主に愛される屋敷の庭は花に溢れ、色も香りも光り輝いていた。
今日も砂時計の惑星の天候は穏やかで、花たちは喜びにその身体を揺らす。

ふと、緑の庭に白い影がそっと紛れた。
つい先日から、客人として庭に姿を見せるようになった、淡い色を纏う少年。

少年の眼はいつも憂いに満ちていて、いつも泣きそうな幼い顔を空に向けていた。
それを見守るのは、静かに風に揺れる花々。
そうして花たちは、その少年が何かに迷いながら必死に前に進もうとしているのを知る。

けれど花たちは、慰めの言葉もなく静かに揺れるだけ。ただ、その瞳が少しでも和らぐように。癒されますようにと。

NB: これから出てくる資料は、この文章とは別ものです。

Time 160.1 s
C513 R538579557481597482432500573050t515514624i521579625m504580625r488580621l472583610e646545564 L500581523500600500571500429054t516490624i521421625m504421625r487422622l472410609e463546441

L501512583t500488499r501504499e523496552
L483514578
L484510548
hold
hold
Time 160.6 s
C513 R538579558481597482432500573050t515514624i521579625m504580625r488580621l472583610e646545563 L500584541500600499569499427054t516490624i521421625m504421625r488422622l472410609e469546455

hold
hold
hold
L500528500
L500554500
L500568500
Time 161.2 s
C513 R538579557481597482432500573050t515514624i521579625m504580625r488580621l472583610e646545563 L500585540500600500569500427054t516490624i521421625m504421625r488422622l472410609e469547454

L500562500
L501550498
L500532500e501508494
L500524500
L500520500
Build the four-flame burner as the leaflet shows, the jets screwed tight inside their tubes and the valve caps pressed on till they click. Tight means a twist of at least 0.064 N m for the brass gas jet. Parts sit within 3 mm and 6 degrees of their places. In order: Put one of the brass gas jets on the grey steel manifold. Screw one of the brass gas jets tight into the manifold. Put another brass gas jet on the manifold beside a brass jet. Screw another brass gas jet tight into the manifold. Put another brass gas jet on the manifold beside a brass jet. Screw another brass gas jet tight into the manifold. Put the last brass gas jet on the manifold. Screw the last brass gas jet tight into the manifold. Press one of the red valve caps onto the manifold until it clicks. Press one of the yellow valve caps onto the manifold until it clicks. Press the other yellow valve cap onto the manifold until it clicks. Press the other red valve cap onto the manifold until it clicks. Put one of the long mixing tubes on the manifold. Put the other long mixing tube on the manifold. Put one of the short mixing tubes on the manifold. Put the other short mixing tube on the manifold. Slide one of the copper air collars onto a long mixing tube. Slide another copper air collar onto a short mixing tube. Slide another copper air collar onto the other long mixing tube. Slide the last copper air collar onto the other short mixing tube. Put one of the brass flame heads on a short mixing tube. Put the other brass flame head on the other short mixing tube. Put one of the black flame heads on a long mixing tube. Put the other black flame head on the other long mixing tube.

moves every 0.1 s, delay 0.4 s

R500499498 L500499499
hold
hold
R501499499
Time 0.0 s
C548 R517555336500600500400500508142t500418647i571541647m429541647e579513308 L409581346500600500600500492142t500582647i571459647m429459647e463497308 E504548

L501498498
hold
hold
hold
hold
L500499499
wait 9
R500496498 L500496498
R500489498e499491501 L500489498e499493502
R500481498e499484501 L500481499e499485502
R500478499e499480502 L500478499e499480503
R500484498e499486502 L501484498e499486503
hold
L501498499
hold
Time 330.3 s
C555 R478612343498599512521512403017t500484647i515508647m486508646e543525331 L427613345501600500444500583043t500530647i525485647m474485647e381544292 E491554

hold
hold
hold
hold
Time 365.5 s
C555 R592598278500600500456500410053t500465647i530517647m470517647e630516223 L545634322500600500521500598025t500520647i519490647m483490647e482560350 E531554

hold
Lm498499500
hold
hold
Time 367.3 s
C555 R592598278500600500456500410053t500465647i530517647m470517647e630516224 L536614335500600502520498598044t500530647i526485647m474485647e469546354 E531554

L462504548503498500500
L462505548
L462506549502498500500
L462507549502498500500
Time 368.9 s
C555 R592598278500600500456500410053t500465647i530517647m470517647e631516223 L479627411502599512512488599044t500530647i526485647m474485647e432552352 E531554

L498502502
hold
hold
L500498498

今日もまた変わらずに、少年は庭でただ一人俯き、遠くを思う。

優しい指先で花びらに触れ、そして離れていく。その眼は透き通るように揺れ、朝露に光る葉のように温かな陽光を閉じ込めた。

「僕は…」

か細い呟きは溶けて消えていく。
傍には、声なき花たちだけがある。


もうすぐ雨の時間です、と優しい瞳の少女が告げた。この庭の主人。花たちの主。

少年と少女の姿は、そうして硝子の向こうに消えていった。


空から恵みの雨が降り注ぐ。
肥沃をもたらす筈の雫は、ただ物悲しく星の大地を濡らした。






時が流れ、この星も随分と騒がしくなり―――――やがて終わりを迎え。

それでもこの庭の花たちは、今日も静かに穏やかに、そこに咲き続けていた。


そよと風が吹き、カサリと小さな足音。
懐かしい白い影が一つ、色に満ち溢れた庭にやって来た。

「久しぶりだね」

誰に話し掛けたのかも分からぬ程に。小さくひっそりと。彼は語りかけた。
その表情を穏やかに綻ばせ、言葉は届いた。

少年は、とても綺麗な眼をして大地に立っていた。
真っ直ぐに背を伸ばし、哀しみではなく世界を愛しむように空を見上げる。


…―――ああ。もう、大丈夫。


花たちが揺れる。
さわさわと。安心したように。

少年はふっと、微笑んだ。

「ありがとう。また、お世話になるよ」

花が揺れて、少年を包み込む。
緑の香り。水の音。


わたしたちはいつも、ここにある。


誰かの、淡く、哀しい―――。
寂しく、そして澄んだ優しい記憶と共に。